Our New Mexico passage was only a two day affair and the next day our travels took us into Texas which was going to be an altogether longer tarmac/tyre rubber relationship. The I-10 just continued on, and on, and on, through a flat dusty landscape, the road full of trucks and RVs. Everyone going somewhere, for some reason. Texas really is an enormous state. To put this into context: Texas is about 270,000 miles squared in area. The UK and NZ are about 95,000 and 105,000 miles squared respectively. Massive. We crossed the border from New Mexico and pretty quickly found ourselves charging along the urban hell highway through El Paso. This is a border town which is very ‘up close and personal’ with its close Mexican neighbour, Ciudad Juárez, which is just across the Rio Grande. The historically open and friendly relationship between the two cities has soured in recent times as gang and drug-related violence in Juárez has made it so dangerous that now there is very little traffic between the two cities.
Driving through on I-10 it was easy to see the border wall and the disparity of living standards. El Paso, although is in Texas, is in the Mountain Time Zone along with New Mexico and Arizona, and Central Time Zone didn’t begin until we were through the city and well out the other side. We stopped for fuel and sandwiches at a dubious and dusty petrol station with only one functioning pump and then pushed on.

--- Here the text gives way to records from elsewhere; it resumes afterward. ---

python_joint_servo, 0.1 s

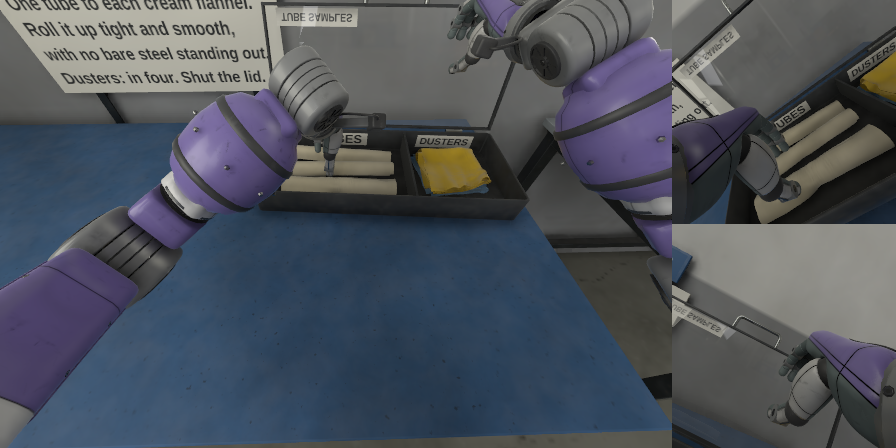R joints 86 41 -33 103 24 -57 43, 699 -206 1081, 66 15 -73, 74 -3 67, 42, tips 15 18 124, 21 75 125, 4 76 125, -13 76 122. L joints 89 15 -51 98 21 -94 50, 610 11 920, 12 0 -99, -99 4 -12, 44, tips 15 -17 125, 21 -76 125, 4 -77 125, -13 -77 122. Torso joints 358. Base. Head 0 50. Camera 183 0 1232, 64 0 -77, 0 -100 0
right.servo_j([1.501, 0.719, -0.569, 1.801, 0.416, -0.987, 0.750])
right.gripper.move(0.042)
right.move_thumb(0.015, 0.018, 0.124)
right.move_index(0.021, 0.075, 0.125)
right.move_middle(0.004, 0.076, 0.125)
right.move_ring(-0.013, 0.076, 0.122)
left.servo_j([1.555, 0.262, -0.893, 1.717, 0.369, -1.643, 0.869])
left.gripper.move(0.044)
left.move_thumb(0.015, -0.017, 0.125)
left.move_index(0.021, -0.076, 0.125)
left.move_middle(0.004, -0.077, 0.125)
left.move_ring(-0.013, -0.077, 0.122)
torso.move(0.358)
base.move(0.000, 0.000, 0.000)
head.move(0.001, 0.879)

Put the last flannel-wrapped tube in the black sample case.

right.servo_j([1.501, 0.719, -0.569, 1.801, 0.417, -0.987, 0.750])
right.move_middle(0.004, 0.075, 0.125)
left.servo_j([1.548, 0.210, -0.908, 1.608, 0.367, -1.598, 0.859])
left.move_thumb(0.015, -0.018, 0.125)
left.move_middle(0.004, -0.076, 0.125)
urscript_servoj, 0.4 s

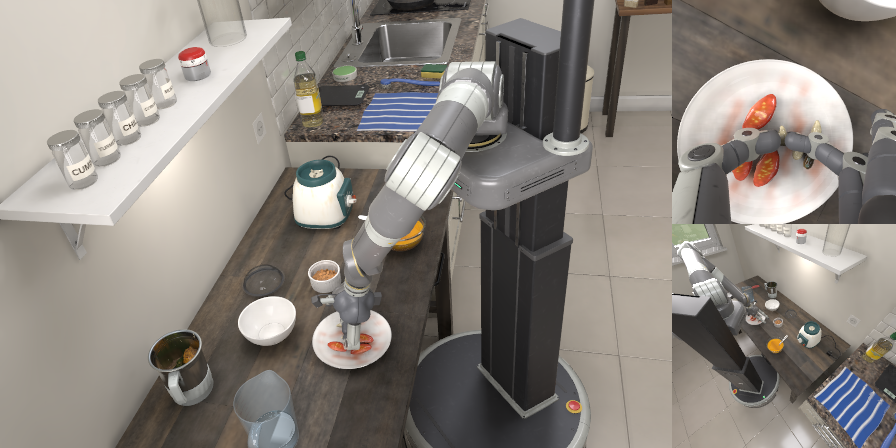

This next section of road was quite remarkable in the story of this journey so far because…wait for it….I was allowed to drive! Nick does all the driving generally because a) he loves it, b) he is very good at it, c) he is a terrible passenger, d) we rarely travel far enough in one day to warrant me driving too. But I am very conscious that I need to be able to confidently drive Big D, especially if the situation might arise in times of stress, so every now and then I wrestle the driving seat away from his highness and refresh my skills. I am brilliant too.
Our first Texas stop was the third of three single-nighters in a place called Van Horn. It is a modest sized place named for a Lt. James Judson Van Horn who commanded a garrison here in 1859 (which was taken only two years later by Confederate forces.) Its future was cemented by the arrival of the railroad in 1881. It is now probably best known as the site of Jeff Bezos’ Blue Origin space tourism company, which is located on a 290,000 tract of land only 25 miles north of the city. Van Horn also provided the inspiration for the 2019 titular song by alternative rock band Saint Motel.
The next morning we parted company with the I-10 and headed off South-West on US 90 into the even more remote desert yonder towards a very unusual town called Marfa.
Belated Happy New year to you both. Big Dave keeps eating up the miles while you provide an endless tale of fun and experience which any of us are likely fulfil for our selves. Well written , looking forward to the next episode and to seeing you both when you return to Oswestry. Eric and Jeni.